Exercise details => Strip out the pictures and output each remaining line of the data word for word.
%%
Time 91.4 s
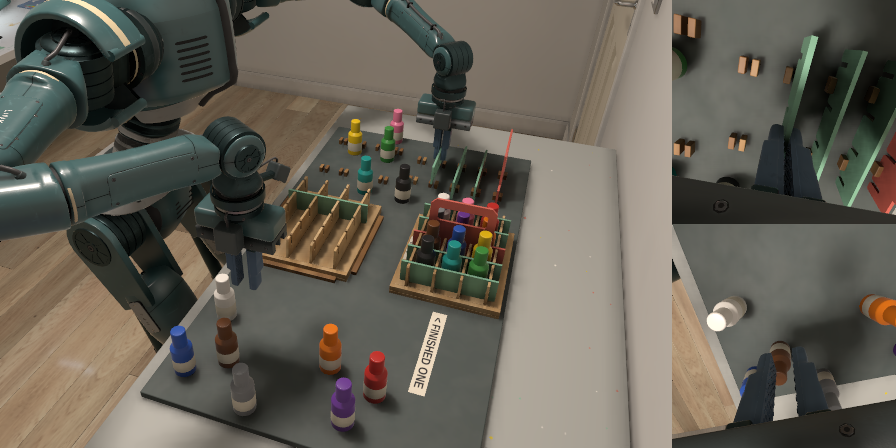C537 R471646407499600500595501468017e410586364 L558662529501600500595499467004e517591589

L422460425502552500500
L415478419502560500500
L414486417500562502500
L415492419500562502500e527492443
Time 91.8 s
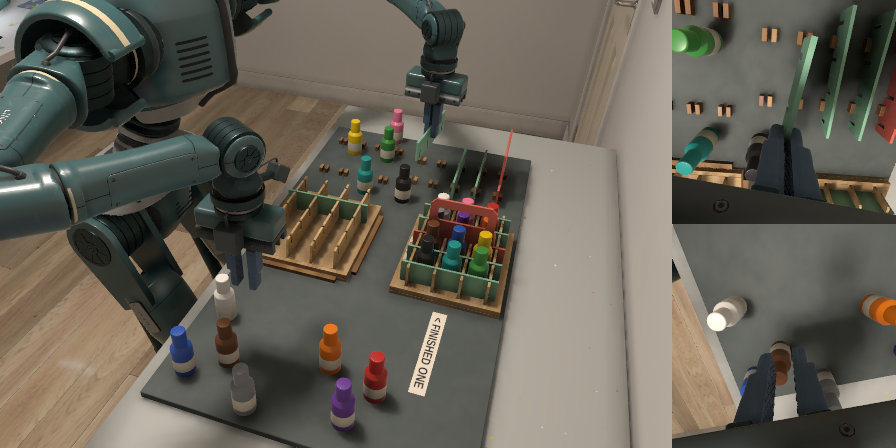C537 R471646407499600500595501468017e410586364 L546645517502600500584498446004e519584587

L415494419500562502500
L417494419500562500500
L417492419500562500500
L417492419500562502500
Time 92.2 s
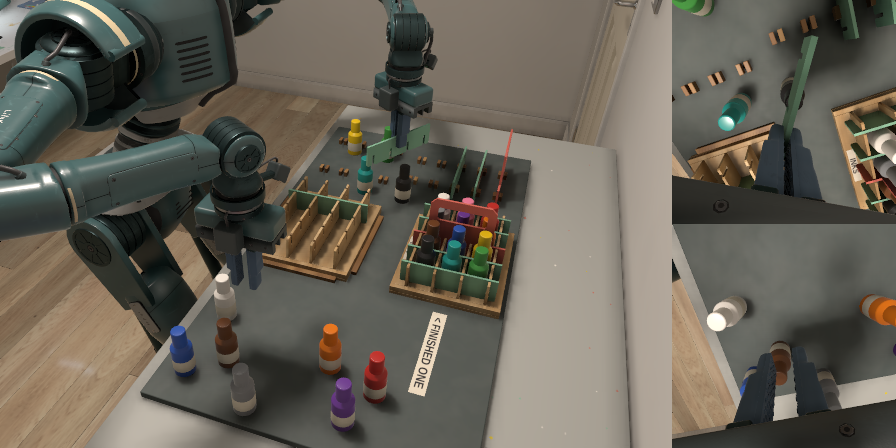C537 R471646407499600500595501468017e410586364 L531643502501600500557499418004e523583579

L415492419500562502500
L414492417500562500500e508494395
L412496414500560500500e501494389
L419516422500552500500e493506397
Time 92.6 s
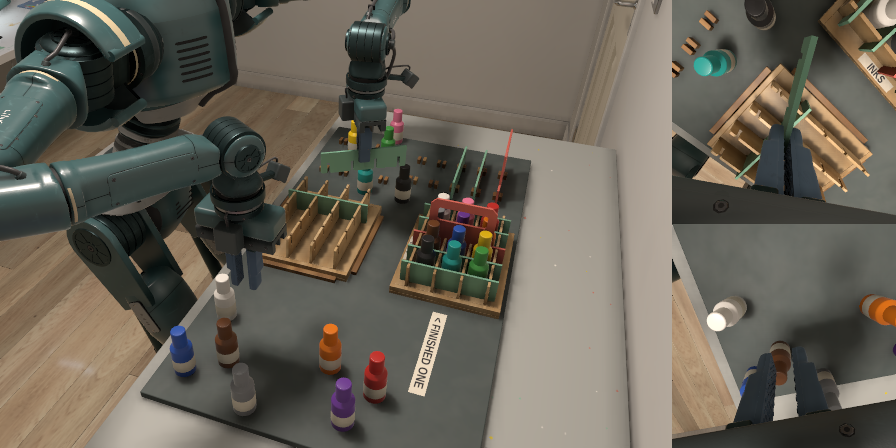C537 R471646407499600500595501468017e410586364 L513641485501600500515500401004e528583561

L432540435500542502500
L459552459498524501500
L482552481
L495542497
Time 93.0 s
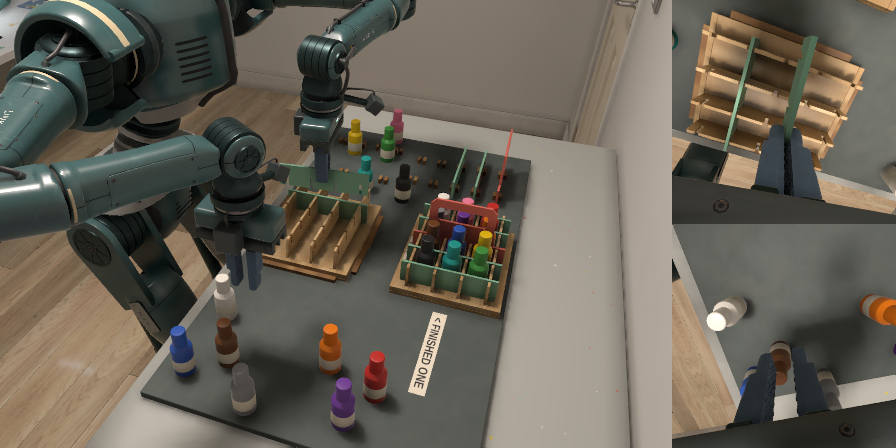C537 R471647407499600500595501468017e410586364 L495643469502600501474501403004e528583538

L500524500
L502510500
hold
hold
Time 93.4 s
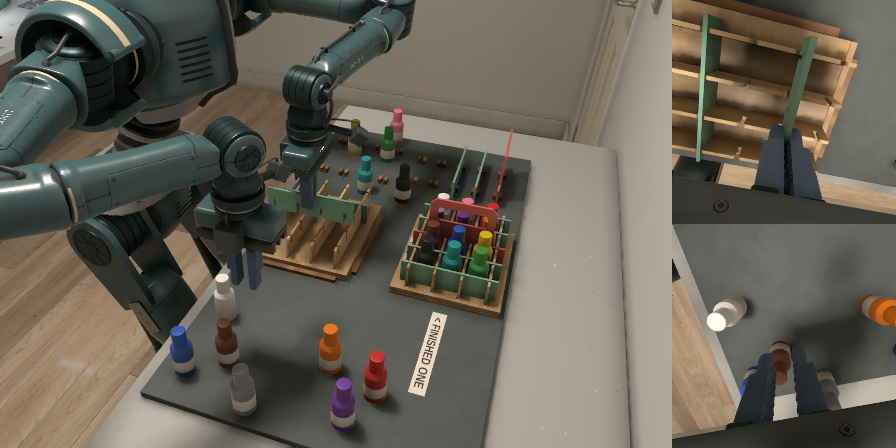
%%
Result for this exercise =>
Time 91.4 s
C537 R471646407499600500595501468017e410586364 L558662529501600500595499467004e517591589

L422460425502552500500
L415478419502560500500
L414486417500562502500
L415492419500562502500e527492443
Time 91.8 s
C537 R471646407499600500595501468017e410586364 L546645517502600500584498446004e519584587

L415494419500562502500
L417494419500562500500
L417492419500562500500
L417492419500562502500
Time 92.2 s
C537 R471646407499600500595501468017e410586364 L531643502501600500557499418004e523583579

L415492419500562502500
L414492417500562500500e508494395
L412496414500560500500e501494389
L419516422500552500500e493506397
Time 92.6 s
C537 R471646407499600500595501468017e410586364 L513641485501600500515500401004e528583561

L432540435500542502500
L459552459498524501500
L482552481
L495542497
Time 93.0 s
C537 R471647407499600500595501468017e410586364 L495643469502600501474501403004e528583538

L500524500
L502510500
hold
hold
Time 93.4 s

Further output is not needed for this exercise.